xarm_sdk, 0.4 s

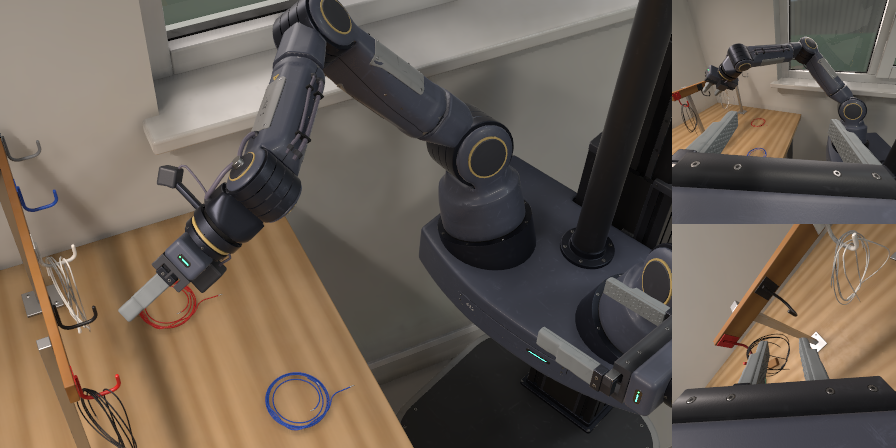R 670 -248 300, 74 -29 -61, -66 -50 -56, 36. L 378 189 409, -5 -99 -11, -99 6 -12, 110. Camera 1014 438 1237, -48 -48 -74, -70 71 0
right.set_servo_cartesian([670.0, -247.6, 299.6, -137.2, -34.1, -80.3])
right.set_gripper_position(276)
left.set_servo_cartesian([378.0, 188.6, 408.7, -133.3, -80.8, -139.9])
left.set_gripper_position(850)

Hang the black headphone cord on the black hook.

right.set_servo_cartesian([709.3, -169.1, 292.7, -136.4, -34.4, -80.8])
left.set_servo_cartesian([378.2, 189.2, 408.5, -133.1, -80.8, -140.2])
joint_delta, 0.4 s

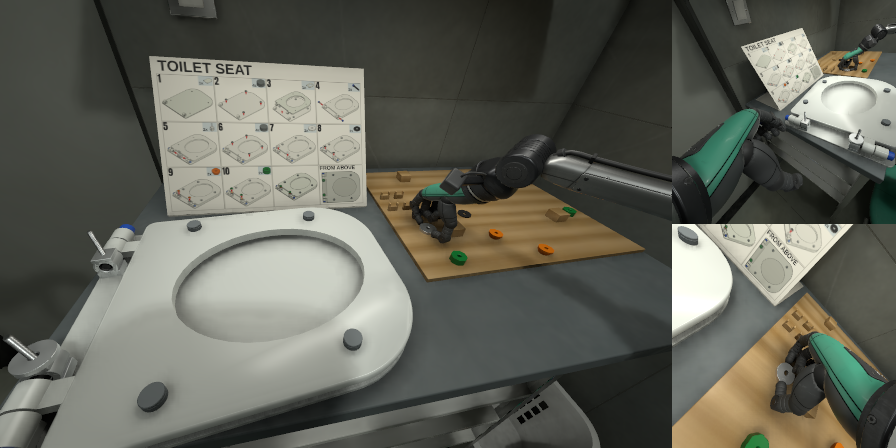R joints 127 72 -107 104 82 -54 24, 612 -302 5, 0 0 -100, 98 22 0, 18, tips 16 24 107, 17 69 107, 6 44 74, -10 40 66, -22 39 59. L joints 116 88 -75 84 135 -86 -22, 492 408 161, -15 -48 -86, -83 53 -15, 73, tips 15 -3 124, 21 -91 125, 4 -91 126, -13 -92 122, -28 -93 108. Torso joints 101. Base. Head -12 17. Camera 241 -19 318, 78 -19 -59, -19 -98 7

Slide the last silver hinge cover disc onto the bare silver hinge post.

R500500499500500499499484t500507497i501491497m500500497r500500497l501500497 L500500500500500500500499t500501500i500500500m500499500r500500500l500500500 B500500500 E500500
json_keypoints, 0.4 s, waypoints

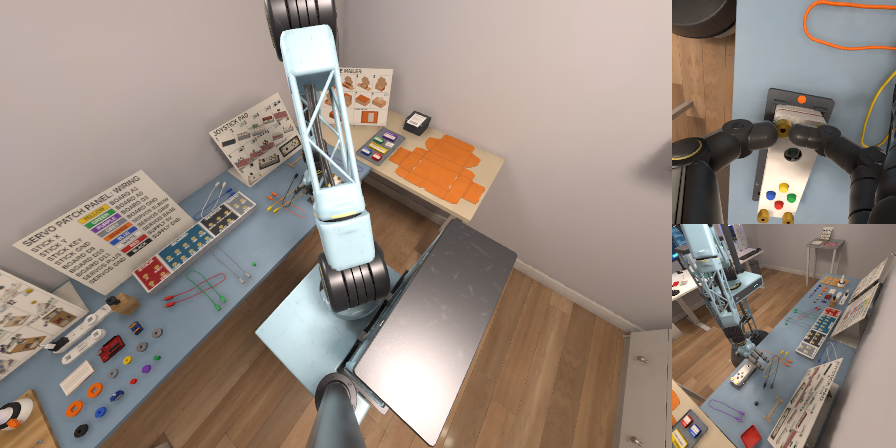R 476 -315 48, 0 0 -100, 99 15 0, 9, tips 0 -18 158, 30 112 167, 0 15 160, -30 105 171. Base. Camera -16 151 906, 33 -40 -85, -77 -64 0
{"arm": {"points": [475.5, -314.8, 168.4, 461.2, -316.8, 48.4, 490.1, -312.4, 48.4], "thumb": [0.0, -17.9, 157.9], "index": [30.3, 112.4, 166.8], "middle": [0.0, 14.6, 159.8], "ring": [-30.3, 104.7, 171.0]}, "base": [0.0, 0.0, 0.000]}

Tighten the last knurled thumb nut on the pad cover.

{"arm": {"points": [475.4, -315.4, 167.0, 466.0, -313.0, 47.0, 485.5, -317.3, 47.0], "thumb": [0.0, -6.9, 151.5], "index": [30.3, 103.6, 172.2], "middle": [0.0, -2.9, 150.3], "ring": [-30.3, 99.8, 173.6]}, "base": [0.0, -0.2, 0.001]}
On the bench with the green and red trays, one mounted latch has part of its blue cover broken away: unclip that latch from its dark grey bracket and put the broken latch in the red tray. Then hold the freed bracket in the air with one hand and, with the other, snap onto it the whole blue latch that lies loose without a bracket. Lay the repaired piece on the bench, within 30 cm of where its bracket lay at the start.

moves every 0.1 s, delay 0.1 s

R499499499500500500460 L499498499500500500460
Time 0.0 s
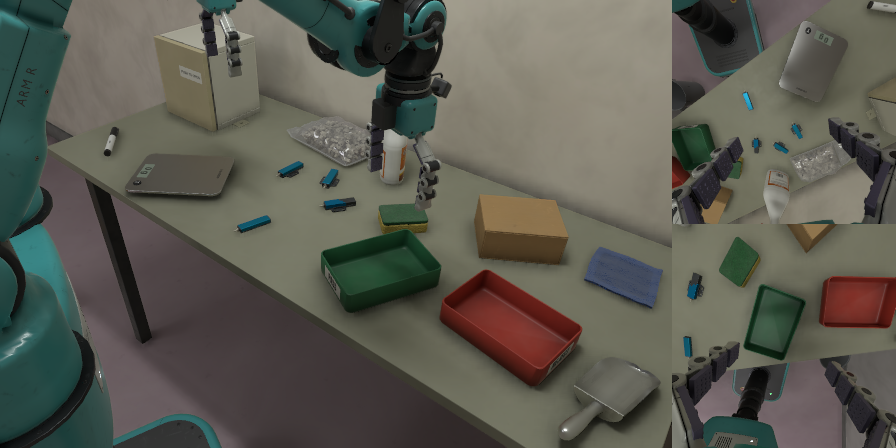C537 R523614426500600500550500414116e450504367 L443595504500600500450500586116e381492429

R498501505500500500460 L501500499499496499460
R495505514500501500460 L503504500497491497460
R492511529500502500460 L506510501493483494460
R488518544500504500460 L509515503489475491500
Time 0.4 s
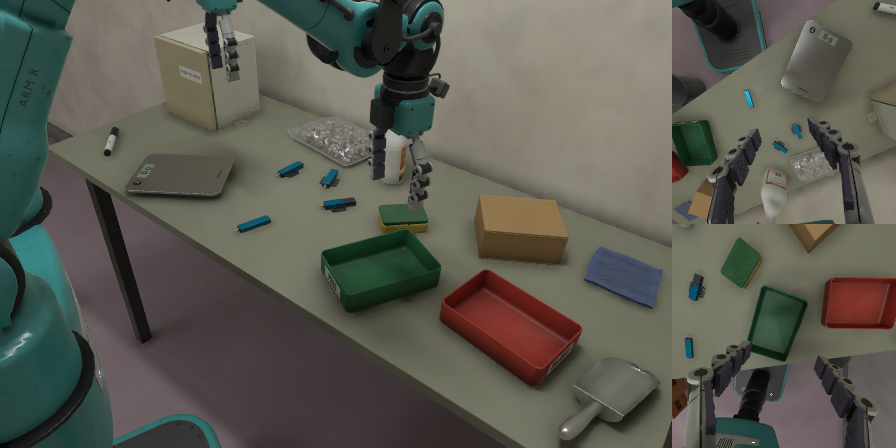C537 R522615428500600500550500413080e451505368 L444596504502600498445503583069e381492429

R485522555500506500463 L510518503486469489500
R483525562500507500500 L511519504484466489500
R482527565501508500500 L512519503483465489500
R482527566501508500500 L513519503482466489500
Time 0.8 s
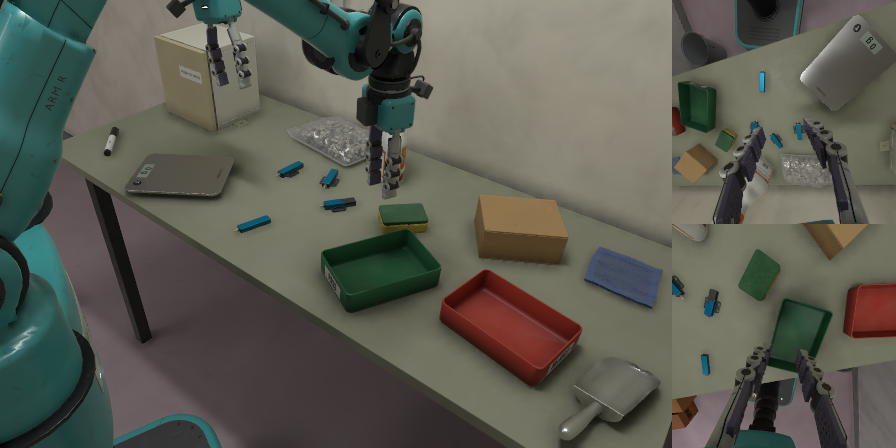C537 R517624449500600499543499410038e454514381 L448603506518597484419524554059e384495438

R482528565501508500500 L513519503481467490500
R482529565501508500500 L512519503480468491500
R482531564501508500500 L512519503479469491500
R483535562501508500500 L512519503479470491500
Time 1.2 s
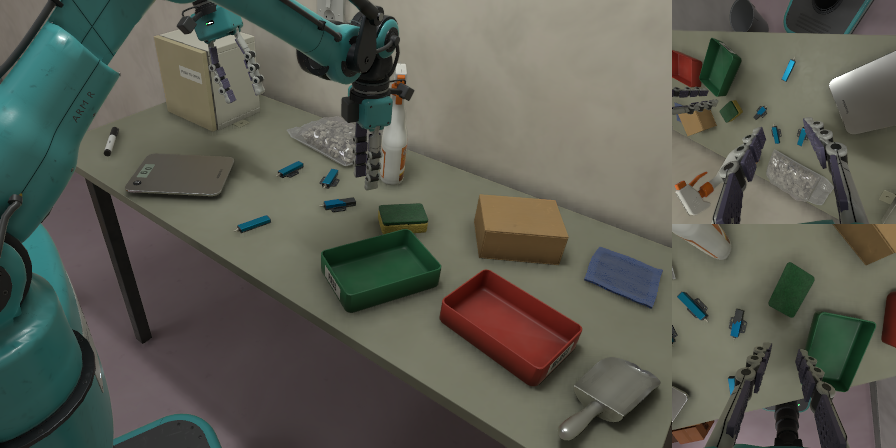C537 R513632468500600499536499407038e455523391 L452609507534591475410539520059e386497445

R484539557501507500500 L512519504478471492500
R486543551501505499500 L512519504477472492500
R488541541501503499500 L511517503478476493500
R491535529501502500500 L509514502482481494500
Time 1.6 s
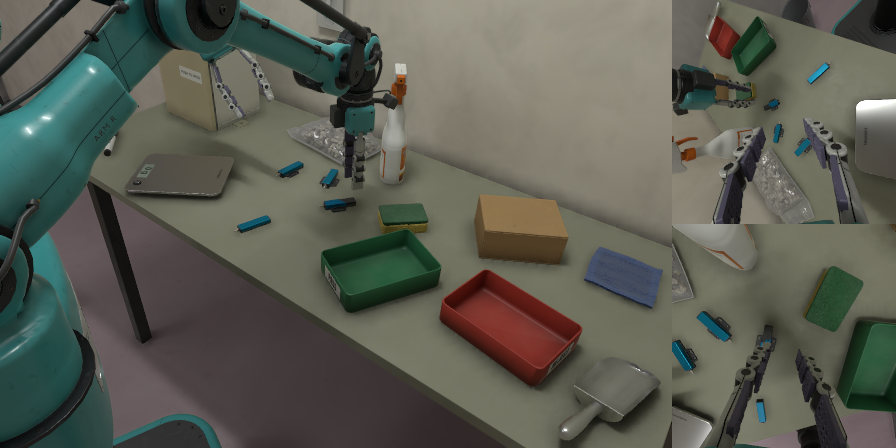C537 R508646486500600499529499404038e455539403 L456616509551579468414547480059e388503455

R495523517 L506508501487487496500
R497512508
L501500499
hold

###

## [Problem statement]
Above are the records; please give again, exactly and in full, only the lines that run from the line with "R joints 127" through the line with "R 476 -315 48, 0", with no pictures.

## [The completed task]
R joints 127 72 -107 104 82 -54 24, 612 -302 5, 0 0 -100, 98 22 0, 18, tips 16 24 107, 17 69 107, 6 44 74, -10 40 66, -22 39 59. L joints 116 88 -75 84 135 -86 -22, 492 408 161, -15 -48 -86, -83 53 -15, 73, tips 15 -3 124, 21 -91 125, 4 -91 126, -13 -92 122, -28 -93 108. Torso joints 101. Base. Head -12 17. Camera 241 -19 318, 78 -19 -59, -19 -98 7

Slide the last silver hinge cover disc onto the bare silver hinge post.

R500500499500500499499484t500507497i501491497m500500497r500500497l501500497 L500500500500500500500499t500501500i500500500m500499500r500500500l500500500 B500500500 E500500
json_keypoints, 0.4 s, waypoints

R 476 -315 48, 0 0 -100, 99 15 0, 9, tips 0 -18 158, 30 112 167, 0 15 160, -30 105 171. Base. Camera -16 151 906, 33 -40 -85, -77 -64 0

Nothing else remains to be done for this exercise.